Default lock settings SQL Server 2008 R2
I was looking for an answer to this, but I wasn't able to find the exact answer to my question.
The problem is that I'm actually having some SQL issues due to transactions lock at my database. I want to know, by default, does a SELECT statement lock a table? I found that if I use table hints such as HOLDLOCK or TABLOCK the select would lock the table untill it's completion, but when no table hint is specified what is the behavior of SQL? Joins would affect it's behavior?
And another question, picture the following scenario: I start a connection and transaction at my .NET application and bind them to a command, which runs a stored procedure containing only a SELECT statement. Will the select lock the table due to the transaction or not?
Thanks for the attention.
Best regards.
I want to know, by default, does a SELECT statement lock a table?
Yes. All transactions create locks. Not all locks are blocking (shared locks usually are not for example) but all transactions [that interact with the database] create locks. Locks are how the query engine keeps track of what it's writing or reading.

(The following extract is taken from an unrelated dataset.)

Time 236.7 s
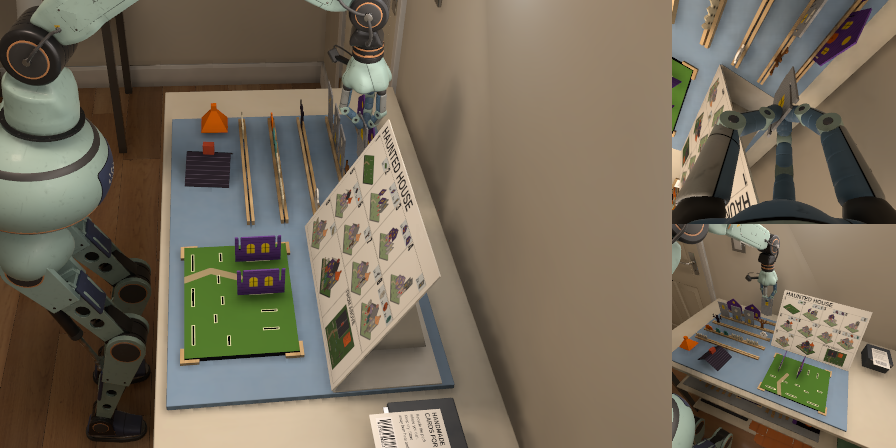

Even if you specify NOLOCK or READUNCOMMITTED (which you generally don't want to do) you'll still get locks because the data needs to be consistent even if it's dirty, and the locks ensure that it is. That is to say, even if it returns uncommitted records (dirty), there are no records that are incomplete or partially changed (inconsistent).
I found that if I use table hints such as HOLDLOCK or TABLOCK the select would lock the table [until] it's completion, but when no table hint is specified what is the behavior of SQL?
There are no default lock hints. The query engine determines what it needs dynamically. SELECT will tend towards Shared or RangeS key-range depending on the query. INSERT/UPDATE/DELETE will tend towards exclusive locks. The system will generally favor the lowest granularity, row locks, but will escalate them to page locks or table locks if it thinks it should. Note: they're called "lock hints" and not "lock commands" because the query engine will ignore them if it has to.
The closest thing you'll find to default lock hints is the transaction isolation level, which generally controls how queries in a transaction function and defaults to READ COMMITTED.
Dynamic locking, lock granularity, lock escalation, and the lock hierarchy are all explained in the MS doc I already linked in the comment.
There's a huge amount of nuance and complexity to the locking system. The same query on a different system might get different locks because the table sizes were different or memory pressures were different.
You can also modify the locking system significantly with ALLOW_SNAPSHOT_ISOLATION and READ_COMMITTED_SNAPSHOT database options, but I would not make those changes lightly. It does make the database perform somewhat more like Oracle, however.
Joins would affect it's behavior?
Very much so. To do a join, the query engine typically has to either scan indexes or the actual tables. Indexes are subject to locks just like tables are, so I'd expect Shared or RangeS-S locks to appear on objects in the database.
And another question, picture the following scenario: I start a connection and transaction at my .NET application and bind them to a command, which runs a stored procedure containing only a SELECT statement. Will the select lock the table due to the transaction or not?
Yes.
If you're using System.Data.SqlClient.SqlTransaction, the default isolation level is ReadCommitted, which (unsurspisingly) maps to the READ COMMITTED isolation level. If you're using System.Transactions, however, then you will default to Serializable, which maps to SERIALIZEABLE (the strictest isolation level).